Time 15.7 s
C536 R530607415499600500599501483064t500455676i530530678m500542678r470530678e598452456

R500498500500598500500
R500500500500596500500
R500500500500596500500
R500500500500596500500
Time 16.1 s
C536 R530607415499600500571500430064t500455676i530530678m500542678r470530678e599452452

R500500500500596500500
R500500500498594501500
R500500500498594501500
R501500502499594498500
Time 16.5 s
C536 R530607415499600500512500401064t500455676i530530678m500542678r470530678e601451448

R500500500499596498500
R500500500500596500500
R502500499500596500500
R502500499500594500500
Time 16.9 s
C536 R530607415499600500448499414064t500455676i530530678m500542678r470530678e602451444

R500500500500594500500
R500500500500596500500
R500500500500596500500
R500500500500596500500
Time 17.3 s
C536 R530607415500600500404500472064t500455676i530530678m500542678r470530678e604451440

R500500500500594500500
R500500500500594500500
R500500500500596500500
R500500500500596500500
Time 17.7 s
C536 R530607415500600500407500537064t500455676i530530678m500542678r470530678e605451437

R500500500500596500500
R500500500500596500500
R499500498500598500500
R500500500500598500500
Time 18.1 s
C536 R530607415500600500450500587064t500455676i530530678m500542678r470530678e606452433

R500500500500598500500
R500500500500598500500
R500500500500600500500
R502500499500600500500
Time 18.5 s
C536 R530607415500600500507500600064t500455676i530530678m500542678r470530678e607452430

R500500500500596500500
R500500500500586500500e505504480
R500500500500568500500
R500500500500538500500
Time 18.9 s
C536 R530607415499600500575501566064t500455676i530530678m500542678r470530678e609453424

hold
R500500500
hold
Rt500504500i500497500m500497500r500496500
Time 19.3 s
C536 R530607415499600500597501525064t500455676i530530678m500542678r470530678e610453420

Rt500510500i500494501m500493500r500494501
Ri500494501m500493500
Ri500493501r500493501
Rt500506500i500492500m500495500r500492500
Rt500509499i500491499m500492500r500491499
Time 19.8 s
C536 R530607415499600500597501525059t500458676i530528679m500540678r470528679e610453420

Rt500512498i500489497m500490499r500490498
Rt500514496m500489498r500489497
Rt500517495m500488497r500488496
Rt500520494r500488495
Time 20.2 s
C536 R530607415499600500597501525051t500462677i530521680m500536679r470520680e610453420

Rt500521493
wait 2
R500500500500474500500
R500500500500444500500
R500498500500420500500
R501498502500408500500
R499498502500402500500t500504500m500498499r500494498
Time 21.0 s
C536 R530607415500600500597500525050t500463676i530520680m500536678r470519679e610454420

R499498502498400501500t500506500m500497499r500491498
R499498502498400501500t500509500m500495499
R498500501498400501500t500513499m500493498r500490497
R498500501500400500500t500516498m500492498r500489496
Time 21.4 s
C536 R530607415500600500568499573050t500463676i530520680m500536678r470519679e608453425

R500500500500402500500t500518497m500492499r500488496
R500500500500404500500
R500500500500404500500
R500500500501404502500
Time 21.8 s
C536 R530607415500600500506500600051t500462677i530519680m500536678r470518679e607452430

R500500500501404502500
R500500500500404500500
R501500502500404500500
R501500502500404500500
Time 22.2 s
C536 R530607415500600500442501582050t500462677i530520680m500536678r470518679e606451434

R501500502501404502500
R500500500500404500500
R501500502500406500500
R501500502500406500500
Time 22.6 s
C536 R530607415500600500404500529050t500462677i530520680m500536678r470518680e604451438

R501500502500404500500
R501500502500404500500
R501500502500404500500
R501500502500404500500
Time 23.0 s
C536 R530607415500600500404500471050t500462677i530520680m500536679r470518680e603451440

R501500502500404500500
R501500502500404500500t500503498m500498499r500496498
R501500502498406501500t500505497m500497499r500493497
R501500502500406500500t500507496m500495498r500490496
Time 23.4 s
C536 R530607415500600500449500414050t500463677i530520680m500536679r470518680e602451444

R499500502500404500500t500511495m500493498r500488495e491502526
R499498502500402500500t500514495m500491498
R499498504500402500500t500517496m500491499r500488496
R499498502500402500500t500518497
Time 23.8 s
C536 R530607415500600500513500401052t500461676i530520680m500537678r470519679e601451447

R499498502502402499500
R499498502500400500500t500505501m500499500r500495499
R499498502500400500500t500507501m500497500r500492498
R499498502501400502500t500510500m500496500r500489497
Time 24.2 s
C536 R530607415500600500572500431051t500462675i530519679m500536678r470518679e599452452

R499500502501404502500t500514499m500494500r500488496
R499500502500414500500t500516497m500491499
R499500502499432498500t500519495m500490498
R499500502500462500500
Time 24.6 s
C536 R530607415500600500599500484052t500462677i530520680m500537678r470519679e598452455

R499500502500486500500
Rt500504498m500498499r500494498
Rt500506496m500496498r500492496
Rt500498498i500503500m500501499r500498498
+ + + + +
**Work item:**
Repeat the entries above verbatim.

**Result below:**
Time 15.7 s
C536 R530607415499600500599501483064t500455676i530530678m500542678r470530678e598452456

R500498500500598500500
R500500500500596500500
R500500500500596500500
R500500500500596500500
Time 16.1 s
C536 R530607415499600500571500430064t500455676i530530678m500542678r470530678e599452452

R500500500500596500500
R500500500498594501500
R500500500498594501500
R501500502499594498500
Time 16.5 s
C536 R530607415499600500512500401064t500455676i530530678m500542678r470530678e601451448

R500500500499596498500
R500500500500596500500
R502500499500596500500
R502500499500594500500
Time 16.9 s
C536 R530607415499600500448499414064t500455676i530530678m500542678r470530678e602451444

R500500500500594500500
R500500500500596500500
R500500500500596500500
R500500500500596500500
Time 17.3 s
C536 R530607415500600500404500472064t500455676i530530678m500542678r470530678e604451440

R500500500500594500500
R500500500500594500500
R500500500500596500500
R500500500500596500500
Time 17.7 s
C536 R530607415500600500407500537064t500455676i530530678m500542678r470530678e605451437

R500500500500596500500
R500500500500596500500
R499500498500598500500
R500500500500598500500
Time 18.1 s
C536 R530607415500600500450500587064t500455676i530530678m500542678r470530678e606452433

R500500500500598500500
R500500500500598500500
R500500500500600500500
R502500499500600500500
Time 18.5 s
C536 R530607415500600500507500600064t500455676i530530678m500542678r470530678e607452430

R500500500500596500500
R500500500500586500500e505504480
R500500500500568500500
R500500500500538500500
Time 18.9 s
C536 R530607415499600500575501566064t500455676i530530678m500542678r470530678e609453424

hold
R500500500
hold
Rt500504500i500497500m500497500r500496500
Time 19.3 s
C536 R530607415499600500597501525064t500455676i530530678m500542678r470530678e610453420

Rt500510500i500494501m500493500r500494501
Ri500494501m500493500
Ri500493501r500493501
Rt500506500i500492500m500495500r500492500
Rt500509499i500491499m500492500r500491499
Time 19.8 s
C536 R530607415499600500597501525059t500458676i530528679m500540678r470528679e610453420

Rt500512498i500489497m500490499r500490498
Rt500514496m500489498r500489497
Rt500517495m500488497r500488496
Rt500520494r500488495
Time 20.2 s
C536 R530607415499600500597501525051t500462677i530521680m500536679r470520680e610453420

Rt500521493
wait 2
R500500500500474500500
R500500500500444500500
R500498500500420500500
R501498502500408500500
R499498502500402500500t500504500m500498499r500494498
Time 21.0 s
C536 R530607415500600500597500525050t500463676i530520680m500536678r470519679e610454420

R499498502498400501500t500506500m500497499r500491498
R499498502498400501500t500509500m500495499
R498500501498400501500t500513499m500493498r500490497
R498500501500400500500t500516498m500492498r500489496
Time 21.4 s
C536 R530607415500600500568499573050t500463676i530520680m500536678r470519679e608453425

R500500500500402500500t500518497m500492499r500488496
R500500500500404500500
R500500500500404500500
R500500500501404502500
Time 21.8 s
C536 R530607415500600500506500600051t500462677i530519680m500536678r470518679e607452430

R500500500501404502500
R500500500500404500500
R501500502500404500500
R501500502500404500500
Time 22.2 s
C536 R530607415500600500442501582050t500462677i530520680m500536678r470518679e606451434

R501500502501404502500
R500500500500404500500
R501500502500406500500
R501500502500406500500
Time 22.6 s
C536 R530607415500600500404500529050t500462677i530520680m500536678r470518680e604451438

R501500502500404500500
R501500502500404500500
R501500502500404500500
R501500502500404500500
Time 23.0 s
C536 R530607415500600500404500471050t500462677i530520680m500536679r470518680e603451440

R501500502500404500500
R501500502500404500500t500503498m500498499r500496498
R501500502498406501500t500505497m500497499r500493497
R501500502500406500500t500507496m500495498r500490496
Time 23.4 s
C536 R530607415500600500449500414050t500463677i530520680m500536679r470518680e602451444

R499500502500404500500t500511495m500493498r500488495e491502526
R499498502500402500500t500514495m500491498
R499498504500402500500t500517496m500491499r500488496
R499498502500402500500t500518497
Time 23.8 s
C536 R530607415500600500513500401052t500461676i530520680m500537678r470519679e601451447

R499498502502402499500
R499498502500400500500t500505501m500499500r500495499
R499498502500400500500t500507501m500497500r500492498
R499498502501400502500t500510500m500496500r500489497
Time 24.2 s
C536 R530607415500600500572500431051t500462675i530519679m500536678r470518679e599452452

R499500502501404502500t500514499m500494500r500488496
R499500502500414500500t500516497m500491499
R499500502499432498500t500519495m500490498
R499500502500462500500
Time 24.6 s
C536 R530607415500600500599500484052t500462677i530520680m500537678r470519679e598452455

R499500502500486500500
Rt500504498m500498499r500494498
Rt500506496m500496498r500492496
Rt500498498i500503500m500501499r500498498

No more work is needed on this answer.